Änderungen der Vorzugsbenennung wurden allerdings bei vielen Komposita mit „Indianer“ vorgenommen, da hier geeignete Ersatzbegriffe zur Verfügung stehen, die durch Nachschlagewerke gedeckt waren. „Thompson-River-Indianer“ wurde so zu „Ntlakyapamuk“, „Xingu-Indianer“ zu „Xinguanos“, „Stockbridge-Indianer“ zu „Stockbridge <Volk>“ und „Indianerreservat“ zu „Reservat <Ethnologie>“. In all diesen Fällen wird die frühere Vorzugsbenennung als abweichende Benennung weiter im Datensatz geführt.
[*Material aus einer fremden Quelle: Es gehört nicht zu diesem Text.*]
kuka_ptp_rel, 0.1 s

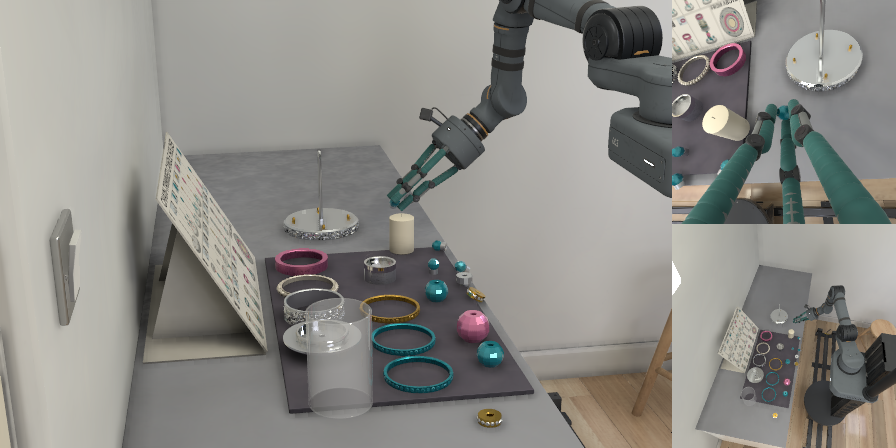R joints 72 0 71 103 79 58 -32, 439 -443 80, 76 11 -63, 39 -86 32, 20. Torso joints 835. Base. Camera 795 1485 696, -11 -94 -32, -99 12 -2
Nicht bei allen Komposita mit „Indianer“ war eine solche Verfahrensweise möglich. Für den Begriff „Plateau-Indianer“ etwa, der bei Brockhaus Wissensservice nachgewiesen ist, stand als Alternativbegriff nur „Indigenous peoples of the Northwest Plateau“ aus der englischen Wikipedia zur Verfügung. Somit war keine Alternativbezeichnung vorhanden, die dem Anspruch der Gebräuchlichkeit genügte, weshalb man sich hier für die Beibehaltung der ursprünglichen Benennung entschied.
Aus dem bisher Gesagten ist deutlich geworden, dass diskriminierungssensible Erschließung mit der GND ein kleinteiliges Vorgehen erfordert, bei dem in vielen Fällen ein sorgfältiges Abwägen des Für und Wider einer Änderung erforderlich ist. Dabei müssen Veränderungen der Gegenwartssprache sorgfältig beobachtet werden. Auch wenn, wie hier aufgezeigt, schon einiges getan wurde, um die GND diskriminierungssensibel umzugestalten, handelt es sich um eine die tägliche Arbeit begleitende dauerhafte Aufgabe, die uns auch die nächsten Jahre und Jahrzehnte beschäftigen wird.
Dieser Beitrag gibt den Inhalt eines Vortrags wieder, der auf dem Österreichischen Bibliothekskongress 2025 in Wien gehalten wurde.
[1] Vgl. Steven Pinker, The Game of the Name, in: The New York Times, 05.04.1994, Sektion A, Page 21 (online unter: Opinion | The Game of the Name – The New York Times, Abruf: 07.05.2025).